When I was sure he left the cabin, I quietly made my way up to the captain’s mess and peered through the window to see what he was doing. Max was standing high up on the stern bench watching a school of a dozen killer whales that were playing harmlessly off our stern. I heard three shots, followed by a soulful animal moan and furious thrashing in the water. The gunshots woke up everybody on the boat, and lights were coming on all around the bay. I watched as the remaining school of whales, circled, dove and darted in and out around the mortally wounded female until she died. Then, they came together and plunged deep below the waves. I knew these animals were smart, fearless killers, and we had not seen the end of them. Max seemed oblivious to what was going on as he swayed back and forth waiting for another clean shot. Suddenly, the eleven remaining angry whales rose from the depths of the sea as one, striking the hull of the Thelma Rose with a premeditated jolt that sent Max, their enemy, flying overboard into their world.

The skipper flipped on the searchlights, and we raced out onto the fantail and searched the dark waters for him.

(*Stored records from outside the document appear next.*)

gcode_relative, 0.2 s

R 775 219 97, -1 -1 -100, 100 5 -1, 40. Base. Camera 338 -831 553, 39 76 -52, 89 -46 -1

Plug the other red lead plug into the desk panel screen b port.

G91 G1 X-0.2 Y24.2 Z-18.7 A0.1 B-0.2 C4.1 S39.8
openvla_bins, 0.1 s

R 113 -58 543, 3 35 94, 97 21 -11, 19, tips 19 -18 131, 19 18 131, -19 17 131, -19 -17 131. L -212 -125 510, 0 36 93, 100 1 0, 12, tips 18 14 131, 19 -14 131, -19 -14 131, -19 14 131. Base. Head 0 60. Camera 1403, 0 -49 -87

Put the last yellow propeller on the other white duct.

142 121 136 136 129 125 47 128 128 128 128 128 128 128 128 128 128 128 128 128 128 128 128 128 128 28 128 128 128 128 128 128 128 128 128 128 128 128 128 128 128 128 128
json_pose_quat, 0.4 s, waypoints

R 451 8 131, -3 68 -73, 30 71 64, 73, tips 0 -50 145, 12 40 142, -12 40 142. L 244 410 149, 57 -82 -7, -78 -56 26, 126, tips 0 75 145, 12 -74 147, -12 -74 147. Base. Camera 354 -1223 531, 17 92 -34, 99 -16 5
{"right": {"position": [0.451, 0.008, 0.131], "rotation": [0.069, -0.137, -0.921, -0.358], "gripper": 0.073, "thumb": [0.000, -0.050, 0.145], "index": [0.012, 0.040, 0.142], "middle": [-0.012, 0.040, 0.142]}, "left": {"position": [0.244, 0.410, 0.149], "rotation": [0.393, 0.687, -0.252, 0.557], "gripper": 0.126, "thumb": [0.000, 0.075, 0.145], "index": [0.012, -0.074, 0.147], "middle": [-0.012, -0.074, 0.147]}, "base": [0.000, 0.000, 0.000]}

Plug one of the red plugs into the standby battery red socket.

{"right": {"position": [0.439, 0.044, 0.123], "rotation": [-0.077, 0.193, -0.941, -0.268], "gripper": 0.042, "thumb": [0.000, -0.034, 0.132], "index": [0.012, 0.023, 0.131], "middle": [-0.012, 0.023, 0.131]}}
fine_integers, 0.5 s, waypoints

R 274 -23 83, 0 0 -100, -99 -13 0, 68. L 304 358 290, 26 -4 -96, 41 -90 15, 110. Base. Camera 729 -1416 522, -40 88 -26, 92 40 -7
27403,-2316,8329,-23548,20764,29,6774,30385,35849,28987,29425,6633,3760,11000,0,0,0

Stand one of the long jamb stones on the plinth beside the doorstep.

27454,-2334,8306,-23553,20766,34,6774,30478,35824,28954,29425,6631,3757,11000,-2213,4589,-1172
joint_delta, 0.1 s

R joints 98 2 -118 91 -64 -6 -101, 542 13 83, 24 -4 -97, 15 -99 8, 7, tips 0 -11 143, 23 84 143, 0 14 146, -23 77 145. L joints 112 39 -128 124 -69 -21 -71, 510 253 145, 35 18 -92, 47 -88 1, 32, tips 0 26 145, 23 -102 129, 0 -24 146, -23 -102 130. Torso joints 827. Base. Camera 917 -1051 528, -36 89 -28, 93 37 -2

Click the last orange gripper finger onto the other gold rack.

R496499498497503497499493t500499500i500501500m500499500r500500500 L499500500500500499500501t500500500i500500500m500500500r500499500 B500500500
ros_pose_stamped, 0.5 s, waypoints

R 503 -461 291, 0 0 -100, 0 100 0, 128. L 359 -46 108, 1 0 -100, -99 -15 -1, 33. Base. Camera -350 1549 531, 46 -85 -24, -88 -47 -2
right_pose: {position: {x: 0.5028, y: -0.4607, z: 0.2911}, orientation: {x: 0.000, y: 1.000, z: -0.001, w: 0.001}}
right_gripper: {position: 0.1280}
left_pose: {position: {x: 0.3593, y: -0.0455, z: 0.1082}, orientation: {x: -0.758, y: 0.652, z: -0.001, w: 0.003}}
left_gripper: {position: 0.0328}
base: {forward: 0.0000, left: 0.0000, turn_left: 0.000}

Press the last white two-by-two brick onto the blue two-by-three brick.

We spotted Max thrashing about in the blood-tainted water near the dead whale. As the skipper tossed him a lifeline, the school shot out of the water, leaping six feet in the air and pummeled Max.

shutterstock_ocraAlthough I was horrified, I couldn’t turn away from this fascinating display of animal vengeance and retribution. I watched them toy with Max as he screamed in pain and terror. A bite here, a bite there, then they dragged him under the water and tossed him in the air, as he gasped for breath. When the big male sunk his teeth deep into his adversary’s chest and shook him like a rag doll, I turned away and said a prayer for Max Dumas.